The very austerity of the Brahmans is tempting to the devotional soul, as a more refined and nobler luxury.

Wants so easily and gracefully satisfied seem like a more refined pleasure. Their conception of creation is peaceful as a dream. "When that power awakes, then has this world its full expansion; but when he slumbers with a tranquil spirit, then the whole system fades away." In the very indistinctness of their theogony a sublime truth is implied. It hardly allows the reader to rest in any supreme first cause, but directly it hints at a supremer still which created the last, and the Creator is still behind increate.

Nor will we disturb the antiquity of this Scripture; "From fire, from air, and from the sun," it was "milked out." One might as well investigate the chronology of light and heat. Let the sun shine. Menu understood this matter best, when he said, "Those best know the divisions of days and nights who understand that the day of Brahma, which endures to the end of a thousand such ages, [infinite ages, nevertheless, according to mortal reckoning,] gives rise to virtuous exertions; and that his night endures as long as his day." Indeed, the Mussulman and Tartar dynasties are beyond all dating. Methinks I have lived under them myself. In every man's brain is the Sanscrit.
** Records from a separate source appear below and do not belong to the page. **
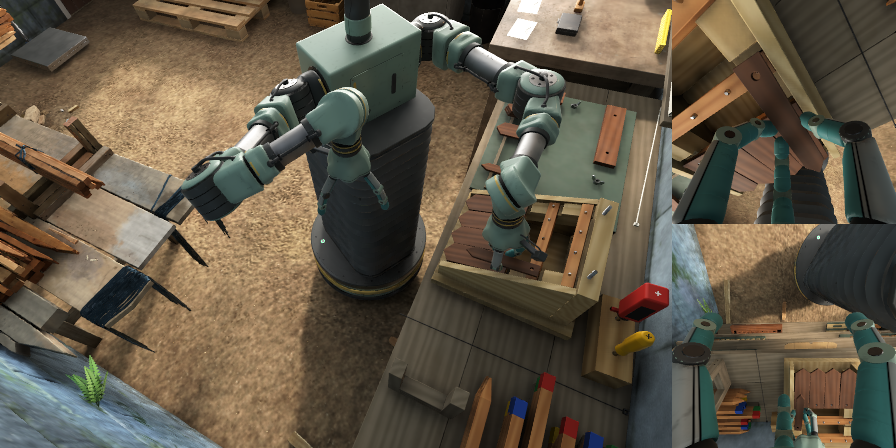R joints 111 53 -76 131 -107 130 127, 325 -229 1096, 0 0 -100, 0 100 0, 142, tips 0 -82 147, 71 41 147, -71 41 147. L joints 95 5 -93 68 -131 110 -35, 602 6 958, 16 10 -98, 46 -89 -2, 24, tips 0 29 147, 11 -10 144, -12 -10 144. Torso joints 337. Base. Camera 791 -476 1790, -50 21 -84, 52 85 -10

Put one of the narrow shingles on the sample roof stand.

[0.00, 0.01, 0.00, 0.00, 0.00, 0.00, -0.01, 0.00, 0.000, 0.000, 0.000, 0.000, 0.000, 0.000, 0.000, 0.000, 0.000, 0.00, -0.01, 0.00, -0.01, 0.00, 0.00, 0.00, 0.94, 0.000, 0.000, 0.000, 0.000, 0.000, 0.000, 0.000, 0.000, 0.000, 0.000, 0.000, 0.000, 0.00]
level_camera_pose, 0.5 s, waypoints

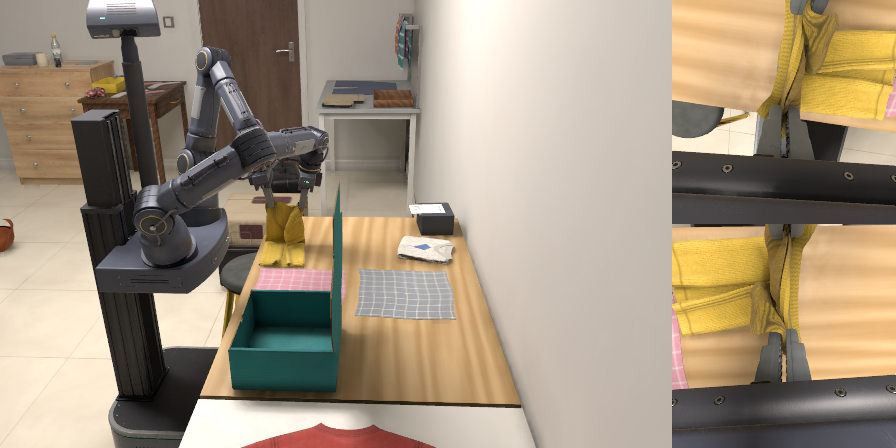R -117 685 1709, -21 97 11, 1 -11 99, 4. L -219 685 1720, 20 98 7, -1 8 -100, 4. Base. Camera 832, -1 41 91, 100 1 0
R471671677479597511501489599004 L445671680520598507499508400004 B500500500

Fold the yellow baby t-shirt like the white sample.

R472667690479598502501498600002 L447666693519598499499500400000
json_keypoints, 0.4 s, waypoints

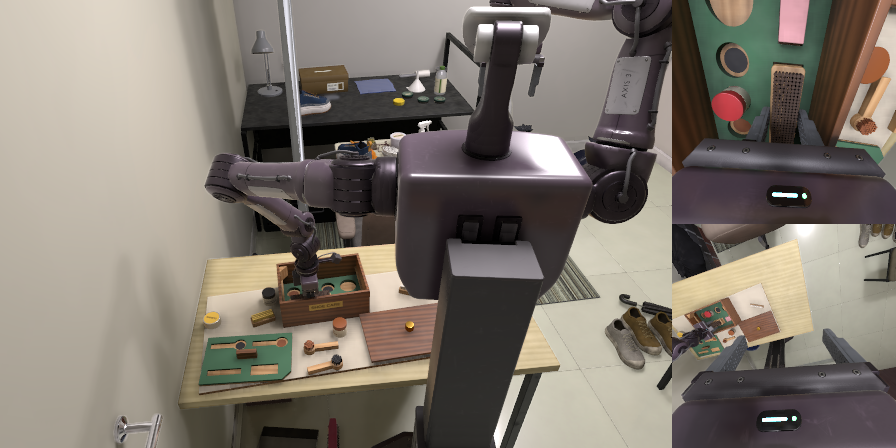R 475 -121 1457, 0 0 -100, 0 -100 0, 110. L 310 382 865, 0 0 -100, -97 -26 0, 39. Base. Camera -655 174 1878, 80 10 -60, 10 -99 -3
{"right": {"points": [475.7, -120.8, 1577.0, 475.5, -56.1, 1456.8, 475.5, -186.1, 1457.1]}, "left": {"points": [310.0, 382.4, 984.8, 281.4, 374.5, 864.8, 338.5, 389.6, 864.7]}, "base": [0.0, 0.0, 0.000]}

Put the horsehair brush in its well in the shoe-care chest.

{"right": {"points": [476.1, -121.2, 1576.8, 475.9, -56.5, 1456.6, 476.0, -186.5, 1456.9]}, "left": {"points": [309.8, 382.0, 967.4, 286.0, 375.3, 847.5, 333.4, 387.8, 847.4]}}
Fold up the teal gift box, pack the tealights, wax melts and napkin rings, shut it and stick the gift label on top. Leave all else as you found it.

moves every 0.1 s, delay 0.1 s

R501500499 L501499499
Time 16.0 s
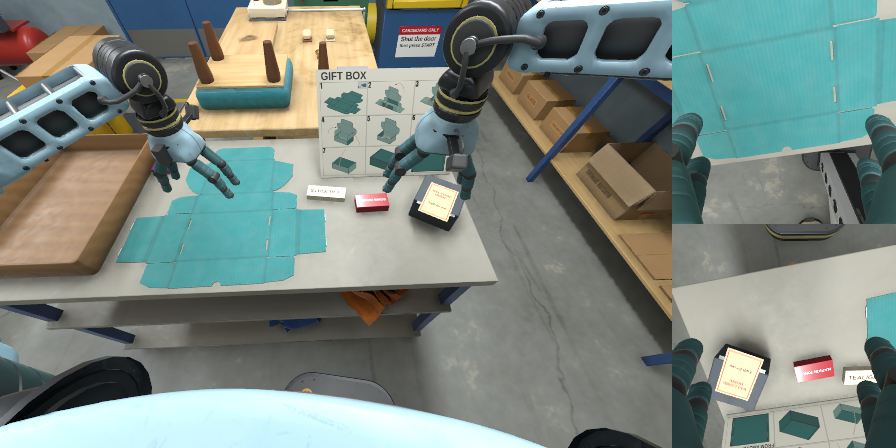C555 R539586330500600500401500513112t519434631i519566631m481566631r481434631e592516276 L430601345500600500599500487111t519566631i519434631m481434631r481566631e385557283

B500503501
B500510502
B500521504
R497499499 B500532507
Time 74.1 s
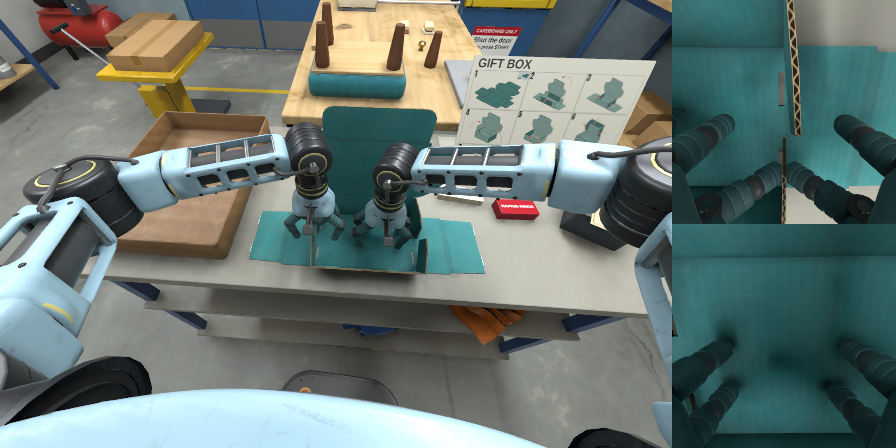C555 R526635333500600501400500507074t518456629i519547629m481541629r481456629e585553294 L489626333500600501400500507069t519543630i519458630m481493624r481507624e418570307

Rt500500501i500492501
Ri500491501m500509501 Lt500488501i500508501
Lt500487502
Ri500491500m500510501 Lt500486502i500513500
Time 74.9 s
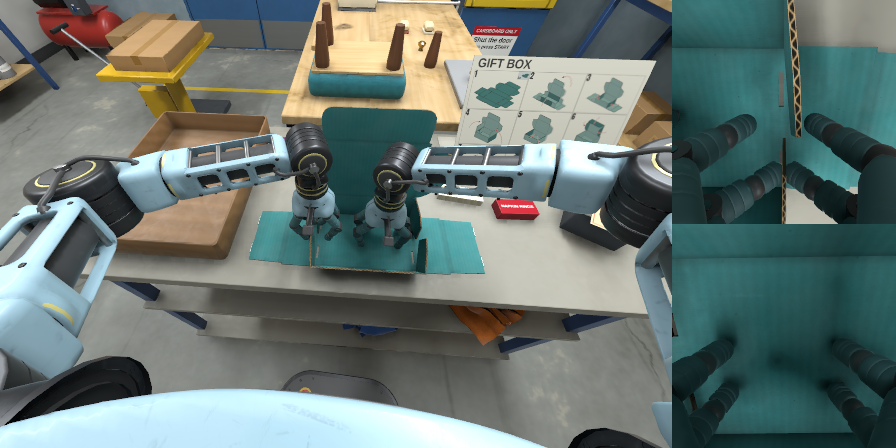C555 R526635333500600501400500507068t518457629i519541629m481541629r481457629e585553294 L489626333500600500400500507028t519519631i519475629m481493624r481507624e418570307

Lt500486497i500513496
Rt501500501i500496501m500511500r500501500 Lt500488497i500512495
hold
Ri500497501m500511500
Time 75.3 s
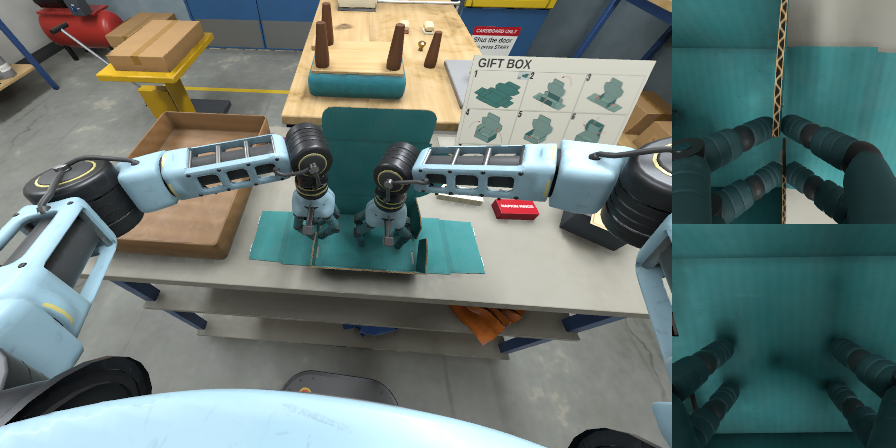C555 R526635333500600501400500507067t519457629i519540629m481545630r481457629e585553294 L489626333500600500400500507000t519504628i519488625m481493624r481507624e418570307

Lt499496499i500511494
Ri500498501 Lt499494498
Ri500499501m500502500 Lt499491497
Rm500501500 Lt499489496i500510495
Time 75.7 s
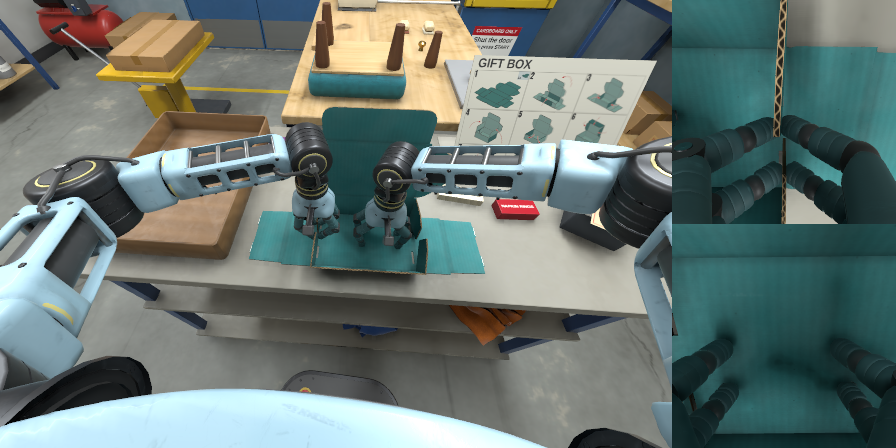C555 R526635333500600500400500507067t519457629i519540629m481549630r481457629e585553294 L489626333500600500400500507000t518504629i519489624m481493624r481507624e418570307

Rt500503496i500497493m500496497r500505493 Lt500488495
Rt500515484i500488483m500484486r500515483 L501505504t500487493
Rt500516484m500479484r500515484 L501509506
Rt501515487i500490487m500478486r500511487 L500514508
The Vedas and their Angas are not so ancient as serene contemplation. Why will we be imposed on by antiquity? Is the babe young? When I behold it, it seems more venerable than the oldest man; it is more ancient than Nestor or the Sibyls, and bears the wrinkles of father Saturn himself. And do we live but in the present? How broad a line is that? I sit now on a stump whose rings number centuries of growth. If I look around I see that the soil is composed of the remains of just such stumps, ancestors to this. The earth is covered with mould. I thrust this stick many aeons deep into its surface, and with my heel make a deeper furrow than the elements have ploughed here for a thousand years. If I listen, I hear the peep of frogs which is older than the slime of Egypt, and the distant drumming of a partridge on a log, as if it were the pulse-beat of the summer air. I raise my fairest and freshest flowers in the old mould. Why, what we would fain call new is not skin deep; the earth is not yet stained by it. It is not the fertile ground which we walk on, but the leaves which flutter over our heads. The newest is but the oldest made visible to our senses. When we dig up the soil from a thousand feet below the surface, we call it new, and the plants which spring from it; and when our vision pierces deeper into space, and detects a remoter star, we call that new also.